07/05/08 :: [SOA] Remoting is Dead [permalink]
Steve Vinoski killed remoting in his latest column. He finally understands that programming constructs such as function or method definitions are not semantically adequate to define inter-action contracts across a connected system. This is why everybody abandoned these constructs almost a decade ago and focused on a "contract-first" approach when implementing their Service Oriented Architectures. This is where the value of XML technologies, including XML Schemas, Web Services, including WS-Policies, come to play. Do they represent the perfect contract definition tool box? Hell no, but because of the remoting bunch (that includes Steve) we still don't have a reasonable commonly agreed inter-action contract definition language. ebXML had a decent one, and we could have adopted similar principles years ago in the Web Services space, if only the remoting bunch had any clue about what they were doing instead of focusing on "interoperability" only.
It is because of people like Steve that we had to bring the baggage of RPC into the realm of SOA. It is because of people like Steve (and other Remoting gurus that could not think outside of the CORBA or DCOM black hole) that we are where we are today, still stuck in a synchronous CRUD-oriented client/server programming model.
And what Steve has to offer today? Nothing at all, he is still confused about what "inter-action" means. He is getting closer: he gets that "asynchrony" is better than "synchrony". A uniform contract? No, surprisingly this word seems to have disappeared from his language. Even his rhetoric around Web Services and RPC has disappeared. That must be hard not to write about his favorite piece of boloney.
So, what did he use instead? Steve's advice is that:
[you] are better off with Message Queuing or RESTful HTTP, depending on the nature of [your] application.
How pathetic. People would be better off choosing between strings or shoe laces. In 2008, this is all the remoting bunch can do. They have miserably failed and have no where to go. They simply have no clue. no clue at all.
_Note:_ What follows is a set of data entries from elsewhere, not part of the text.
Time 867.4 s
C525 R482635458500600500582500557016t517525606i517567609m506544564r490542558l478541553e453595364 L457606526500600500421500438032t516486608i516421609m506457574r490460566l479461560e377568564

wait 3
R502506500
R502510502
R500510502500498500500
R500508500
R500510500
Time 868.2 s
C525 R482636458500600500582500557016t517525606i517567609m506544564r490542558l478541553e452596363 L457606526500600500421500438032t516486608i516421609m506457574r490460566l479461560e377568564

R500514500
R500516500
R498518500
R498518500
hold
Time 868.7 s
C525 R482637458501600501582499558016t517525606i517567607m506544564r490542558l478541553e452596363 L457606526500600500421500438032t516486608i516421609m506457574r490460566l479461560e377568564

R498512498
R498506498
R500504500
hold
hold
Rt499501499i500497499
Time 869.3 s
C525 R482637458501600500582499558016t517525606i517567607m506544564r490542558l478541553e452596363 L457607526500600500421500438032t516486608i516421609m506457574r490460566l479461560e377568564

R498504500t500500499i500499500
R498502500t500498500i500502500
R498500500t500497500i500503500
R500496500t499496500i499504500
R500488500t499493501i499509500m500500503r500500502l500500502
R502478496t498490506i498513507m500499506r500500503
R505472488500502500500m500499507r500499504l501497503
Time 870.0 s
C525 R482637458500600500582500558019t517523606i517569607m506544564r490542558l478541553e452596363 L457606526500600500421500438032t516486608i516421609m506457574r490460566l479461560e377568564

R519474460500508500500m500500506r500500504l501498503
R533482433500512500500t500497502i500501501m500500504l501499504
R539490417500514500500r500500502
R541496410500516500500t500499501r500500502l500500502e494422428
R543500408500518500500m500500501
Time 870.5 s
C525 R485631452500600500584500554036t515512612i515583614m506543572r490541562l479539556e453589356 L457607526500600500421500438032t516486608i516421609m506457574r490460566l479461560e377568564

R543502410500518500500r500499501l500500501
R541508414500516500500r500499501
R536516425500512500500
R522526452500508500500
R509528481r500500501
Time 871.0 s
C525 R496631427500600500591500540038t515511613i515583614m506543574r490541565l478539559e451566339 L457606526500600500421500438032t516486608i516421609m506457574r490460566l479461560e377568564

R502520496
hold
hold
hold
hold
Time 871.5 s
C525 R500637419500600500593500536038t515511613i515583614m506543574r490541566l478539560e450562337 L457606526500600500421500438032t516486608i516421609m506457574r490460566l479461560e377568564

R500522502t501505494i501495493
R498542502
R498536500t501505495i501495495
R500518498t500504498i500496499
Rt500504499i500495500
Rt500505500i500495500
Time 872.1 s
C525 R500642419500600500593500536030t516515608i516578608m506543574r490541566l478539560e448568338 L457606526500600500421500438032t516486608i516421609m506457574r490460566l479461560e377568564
Steve, the day you will understand that an inter-action is leveraging a message inter-change capability you will have made a giant leap forward from the "contract-less" world that you would like us to jump into. It is not because the semantics of the contract were not adequate that you are better off without a contract. ebXML or Web Services delivered that capability but because of you and people like you we could not get standards, frameworks and products that fully expressed this idea.
There is simply no other way forward than replacing a corny Synchronous CRUD-Oriented Client/Server programming model by a modern Asynchronous Inter-Action Oriented Peer-to-Peer programming model.